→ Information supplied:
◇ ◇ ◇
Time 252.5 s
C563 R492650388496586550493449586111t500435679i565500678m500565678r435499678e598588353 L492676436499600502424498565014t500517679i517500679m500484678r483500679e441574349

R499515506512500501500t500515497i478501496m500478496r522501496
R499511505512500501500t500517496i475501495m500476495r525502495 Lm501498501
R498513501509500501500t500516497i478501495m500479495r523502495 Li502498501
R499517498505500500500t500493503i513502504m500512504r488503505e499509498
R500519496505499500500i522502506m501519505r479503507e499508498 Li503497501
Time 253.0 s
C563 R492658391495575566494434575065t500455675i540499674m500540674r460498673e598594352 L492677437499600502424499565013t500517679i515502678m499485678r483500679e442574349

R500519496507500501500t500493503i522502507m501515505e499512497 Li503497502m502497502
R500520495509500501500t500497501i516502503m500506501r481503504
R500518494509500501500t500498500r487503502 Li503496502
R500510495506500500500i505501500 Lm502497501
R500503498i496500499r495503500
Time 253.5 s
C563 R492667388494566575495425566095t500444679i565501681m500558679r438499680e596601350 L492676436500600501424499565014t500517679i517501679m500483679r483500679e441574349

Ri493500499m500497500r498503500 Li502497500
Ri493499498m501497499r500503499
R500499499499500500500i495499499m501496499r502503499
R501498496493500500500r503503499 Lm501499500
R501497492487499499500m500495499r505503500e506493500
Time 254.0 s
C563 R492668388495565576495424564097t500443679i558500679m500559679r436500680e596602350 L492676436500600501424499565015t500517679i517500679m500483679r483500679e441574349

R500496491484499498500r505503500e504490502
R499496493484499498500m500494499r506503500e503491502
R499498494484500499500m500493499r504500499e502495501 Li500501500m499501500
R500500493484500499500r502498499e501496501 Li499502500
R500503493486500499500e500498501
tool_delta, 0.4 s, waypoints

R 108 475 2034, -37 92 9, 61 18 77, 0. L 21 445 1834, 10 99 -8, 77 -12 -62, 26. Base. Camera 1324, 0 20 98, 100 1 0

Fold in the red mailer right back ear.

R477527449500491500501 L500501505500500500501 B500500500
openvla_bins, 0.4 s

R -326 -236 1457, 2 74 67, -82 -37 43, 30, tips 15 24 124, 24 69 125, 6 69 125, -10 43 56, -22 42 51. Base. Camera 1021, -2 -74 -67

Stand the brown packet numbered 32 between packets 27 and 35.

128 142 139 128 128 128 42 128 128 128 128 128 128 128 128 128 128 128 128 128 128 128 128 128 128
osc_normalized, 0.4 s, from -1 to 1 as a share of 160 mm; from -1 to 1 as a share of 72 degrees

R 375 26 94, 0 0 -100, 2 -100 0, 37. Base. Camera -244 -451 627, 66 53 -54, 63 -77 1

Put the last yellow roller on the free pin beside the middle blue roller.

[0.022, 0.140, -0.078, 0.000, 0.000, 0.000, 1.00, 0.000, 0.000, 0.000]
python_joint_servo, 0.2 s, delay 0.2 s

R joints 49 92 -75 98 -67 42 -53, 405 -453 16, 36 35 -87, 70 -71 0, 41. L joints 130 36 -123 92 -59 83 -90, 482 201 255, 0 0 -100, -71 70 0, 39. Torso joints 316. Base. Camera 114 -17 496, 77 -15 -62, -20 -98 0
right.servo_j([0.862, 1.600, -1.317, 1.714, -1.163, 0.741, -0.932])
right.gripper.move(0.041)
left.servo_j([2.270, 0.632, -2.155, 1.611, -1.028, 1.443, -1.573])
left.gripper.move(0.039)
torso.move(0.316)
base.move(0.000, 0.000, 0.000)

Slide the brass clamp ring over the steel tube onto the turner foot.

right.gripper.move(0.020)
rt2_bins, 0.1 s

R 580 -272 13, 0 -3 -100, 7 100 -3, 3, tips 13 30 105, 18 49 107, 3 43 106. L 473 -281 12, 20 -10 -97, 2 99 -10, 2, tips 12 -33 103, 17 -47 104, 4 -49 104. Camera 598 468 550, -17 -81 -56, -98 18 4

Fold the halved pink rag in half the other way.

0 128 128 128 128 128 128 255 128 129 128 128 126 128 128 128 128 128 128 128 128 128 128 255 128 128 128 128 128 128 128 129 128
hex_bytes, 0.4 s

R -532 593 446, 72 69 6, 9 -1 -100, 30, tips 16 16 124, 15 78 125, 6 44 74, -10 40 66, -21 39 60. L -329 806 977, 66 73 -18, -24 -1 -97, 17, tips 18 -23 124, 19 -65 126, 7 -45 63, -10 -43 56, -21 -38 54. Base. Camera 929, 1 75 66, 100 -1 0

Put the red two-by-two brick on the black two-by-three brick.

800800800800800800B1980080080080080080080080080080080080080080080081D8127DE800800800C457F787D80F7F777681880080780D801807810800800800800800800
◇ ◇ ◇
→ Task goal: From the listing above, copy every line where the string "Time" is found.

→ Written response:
Time 252.5 s
Time 253.0 s
Time 253.5 s
Time 254.0 s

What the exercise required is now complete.